CRNN全称为Convolutional Recurrent Neural Network,主要用于端到端地对图像中不定长文本序列进行识别,不需要先对单个字符进行切割,而是将文本识别转化为时序依赖的序列到序列学习问题。预测过程中,先使用标准的CNN网络提取文本图像的特征,再利用双向LSTM将特征向量进行融合以提取字符序列的上下文特征,然后得到每列特征的概率分布,最后通过基于时序连接序列解码(CTC)的转录层将特征向量解码为目标字符串序列。实验结果表明了该算法在场景文字识别中的优越性和实用性。
CRNN, Convolutional Recurrent Neural Network, is mainly used for end-to-end recognition of variable-length text sequences in images. It is not necessary to segment a single character first but to convert the text recognition task into a sequence-to-sequence learning problem.

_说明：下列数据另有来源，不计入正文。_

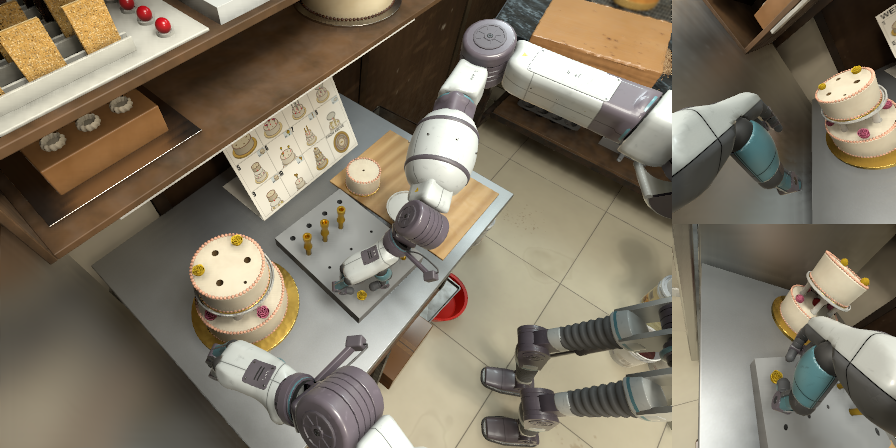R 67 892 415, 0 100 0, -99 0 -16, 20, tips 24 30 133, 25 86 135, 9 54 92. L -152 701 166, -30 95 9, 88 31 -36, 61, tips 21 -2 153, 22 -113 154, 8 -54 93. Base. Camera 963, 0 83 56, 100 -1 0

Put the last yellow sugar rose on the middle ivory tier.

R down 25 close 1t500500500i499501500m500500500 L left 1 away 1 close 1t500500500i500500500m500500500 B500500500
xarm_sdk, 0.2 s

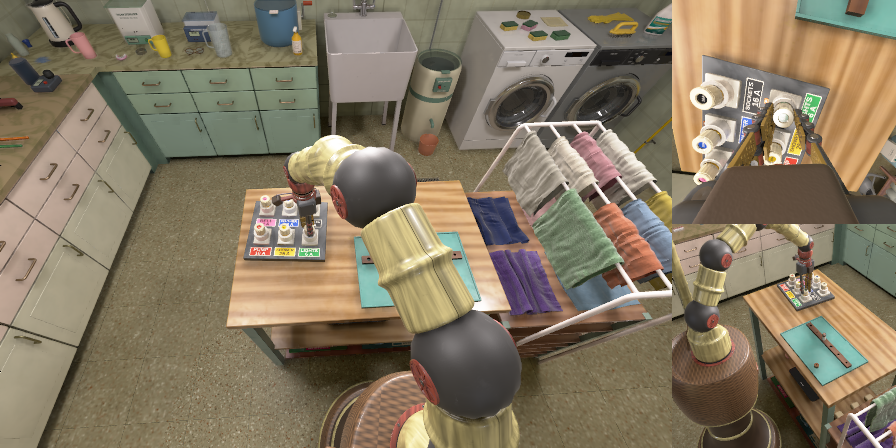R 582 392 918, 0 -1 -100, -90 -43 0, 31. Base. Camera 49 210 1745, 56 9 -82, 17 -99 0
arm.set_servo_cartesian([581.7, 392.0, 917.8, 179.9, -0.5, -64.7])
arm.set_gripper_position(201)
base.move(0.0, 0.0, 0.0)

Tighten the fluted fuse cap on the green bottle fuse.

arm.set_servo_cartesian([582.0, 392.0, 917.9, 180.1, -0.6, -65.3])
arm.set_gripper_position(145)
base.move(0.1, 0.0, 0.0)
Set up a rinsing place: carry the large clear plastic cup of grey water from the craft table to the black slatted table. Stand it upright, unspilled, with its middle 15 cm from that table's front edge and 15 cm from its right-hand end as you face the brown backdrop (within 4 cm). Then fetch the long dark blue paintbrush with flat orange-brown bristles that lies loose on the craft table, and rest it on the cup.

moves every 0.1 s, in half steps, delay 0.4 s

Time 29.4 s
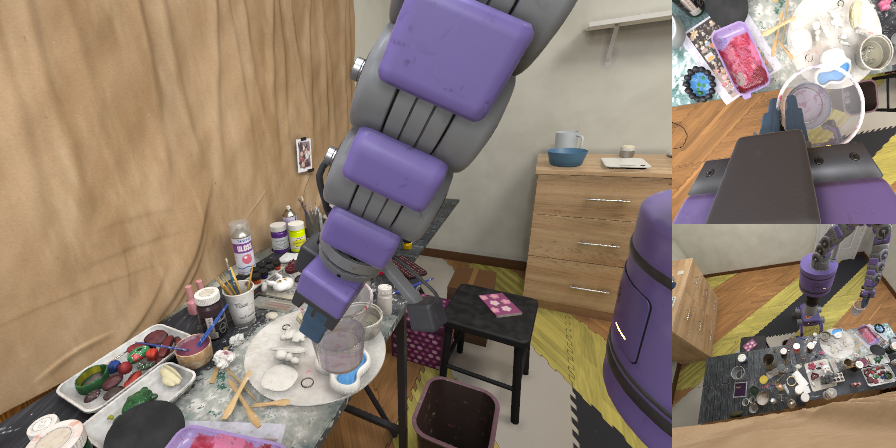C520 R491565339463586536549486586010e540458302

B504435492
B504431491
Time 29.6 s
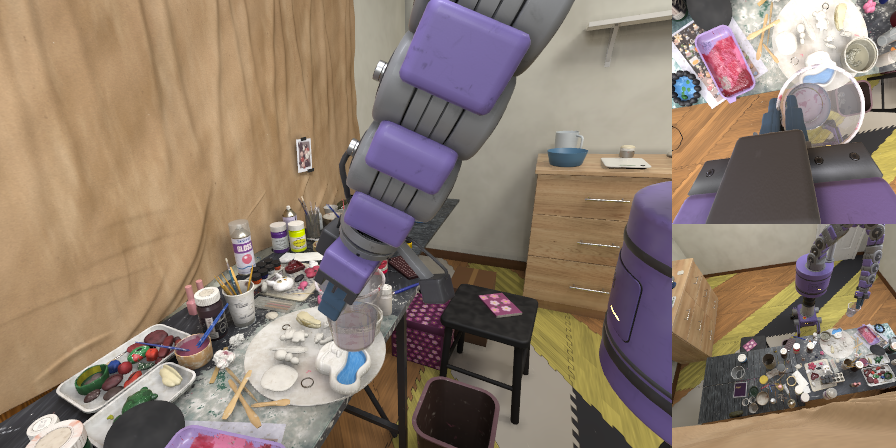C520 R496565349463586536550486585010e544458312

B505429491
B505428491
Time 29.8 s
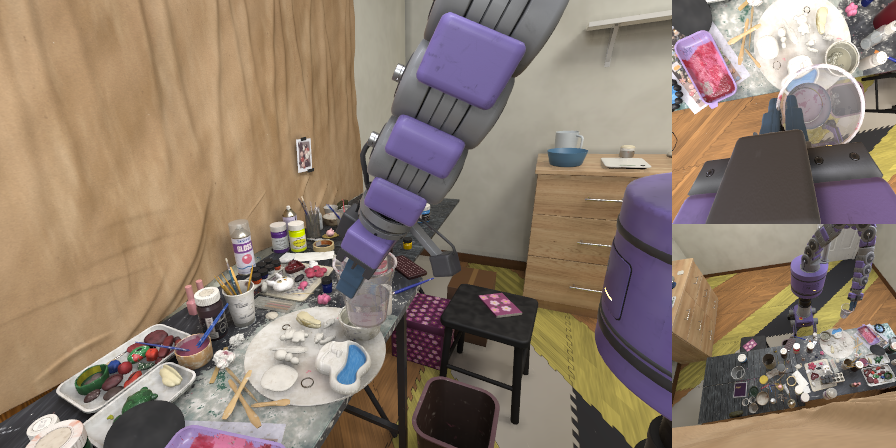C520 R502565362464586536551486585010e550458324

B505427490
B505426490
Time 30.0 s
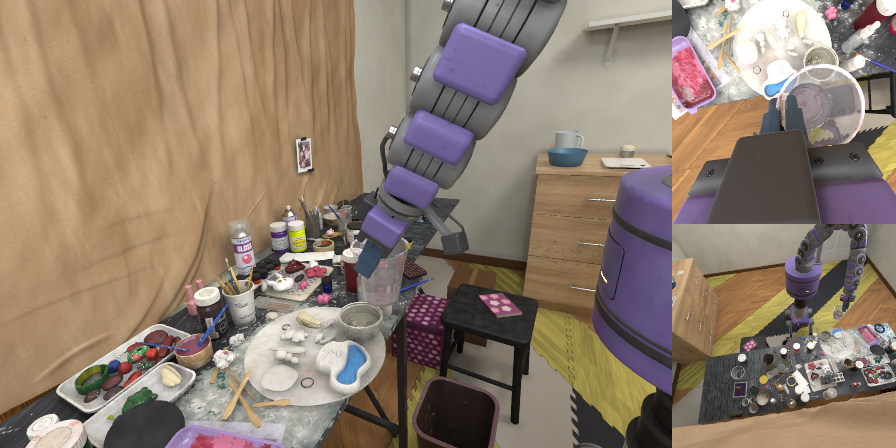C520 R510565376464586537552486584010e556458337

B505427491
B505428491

In the prediction process, the convolutional neural network is first used to extract the features of the text image, and then the bidirectional LSTM is used to fuse the feature vectors to extract the contextual information of the character sequence. After obtaining the probability distribution of each column of features, the CTC-based transcription layer decodes the feature vector into the target string sequence. The experimental results show the superiority and practicability of this algorithm in scene text recognition.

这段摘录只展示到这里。